湿地帯の奥の方まで続いているその道は、水の流れを塞き止めないように作られているためか、小島自体は小さい。だが、時折俺達三人が休めるような広さの島が等間隔に作られていて、クロウの意図が垣間見えた。
「少し歩きにくいかもしれんが、我慢してくれ。一本の道にすると水が流れなくなってしまうからな。だが、もし戦闘が起こったら困るから、一応、満足に戦えるだけの広さの陸地は幾つか作って置いた。帰る時には崩すから心配するな」
「ほわー……すげえな、ちゃんと色々考えて……」
「まあ、戦ったり休んだりする場所を作るってのは良いかもね」
このクロウの綿密な考えにはブラックも口をはさむ隙が無かったのか、ちょっと不満げながらも納得したように頷いている。

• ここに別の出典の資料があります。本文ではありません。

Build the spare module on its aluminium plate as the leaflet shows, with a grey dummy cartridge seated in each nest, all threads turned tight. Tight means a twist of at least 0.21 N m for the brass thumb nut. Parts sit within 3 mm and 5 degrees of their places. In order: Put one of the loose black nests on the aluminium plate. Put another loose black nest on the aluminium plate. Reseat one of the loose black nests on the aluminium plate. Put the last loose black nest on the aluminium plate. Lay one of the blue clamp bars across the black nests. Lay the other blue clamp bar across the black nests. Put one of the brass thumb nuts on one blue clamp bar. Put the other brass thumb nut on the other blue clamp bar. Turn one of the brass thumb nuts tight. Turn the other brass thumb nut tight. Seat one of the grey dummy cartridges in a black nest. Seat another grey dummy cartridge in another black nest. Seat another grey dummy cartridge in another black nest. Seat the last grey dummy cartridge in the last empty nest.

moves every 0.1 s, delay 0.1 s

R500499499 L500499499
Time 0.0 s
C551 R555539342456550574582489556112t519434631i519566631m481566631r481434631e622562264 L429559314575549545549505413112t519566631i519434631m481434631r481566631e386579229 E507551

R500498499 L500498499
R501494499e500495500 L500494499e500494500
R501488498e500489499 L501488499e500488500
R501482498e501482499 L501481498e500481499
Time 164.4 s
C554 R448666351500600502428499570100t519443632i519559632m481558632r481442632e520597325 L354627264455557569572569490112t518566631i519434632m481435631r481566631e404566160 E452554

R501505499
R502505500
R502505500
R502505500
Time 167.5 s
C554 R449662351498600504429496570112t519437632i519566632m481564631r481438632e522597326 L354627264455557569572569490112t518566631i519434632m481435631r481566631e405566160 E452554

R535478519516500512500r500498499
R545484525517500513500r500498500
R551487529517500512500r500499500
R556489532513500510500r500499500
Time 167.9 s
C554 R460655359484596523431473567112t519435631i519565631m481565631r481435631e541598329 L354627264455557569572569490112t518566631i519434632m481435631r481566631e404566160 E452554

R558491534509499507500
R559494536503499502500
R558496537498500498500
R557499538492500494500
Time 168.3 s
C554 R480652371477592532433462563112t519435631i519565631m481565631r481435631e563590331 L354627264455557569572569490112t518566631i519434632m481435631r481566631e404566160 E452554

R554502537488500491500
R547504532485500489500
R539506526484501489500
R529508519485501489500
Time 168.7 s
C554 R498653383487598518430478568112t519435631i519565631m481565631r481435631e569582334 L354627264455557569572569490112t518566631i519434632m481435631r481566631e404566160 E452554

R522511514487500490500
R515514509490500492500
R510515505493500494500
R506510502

俺達に褒められた事が嬉しかったのか、クロウは耳をぴるぴると動かしながら、嬉しそうな雰囲気を漂わせていた。
「すごいか」
「うん、凄いよクロウ」
「ツカサ」
俺の名前を呼びながら屈むクロウに、何をして欲しいのか解って俺はクロウの頭を撫でてやった。……たくもー、ロクに負けず劣らず甘えん坊なんだから……。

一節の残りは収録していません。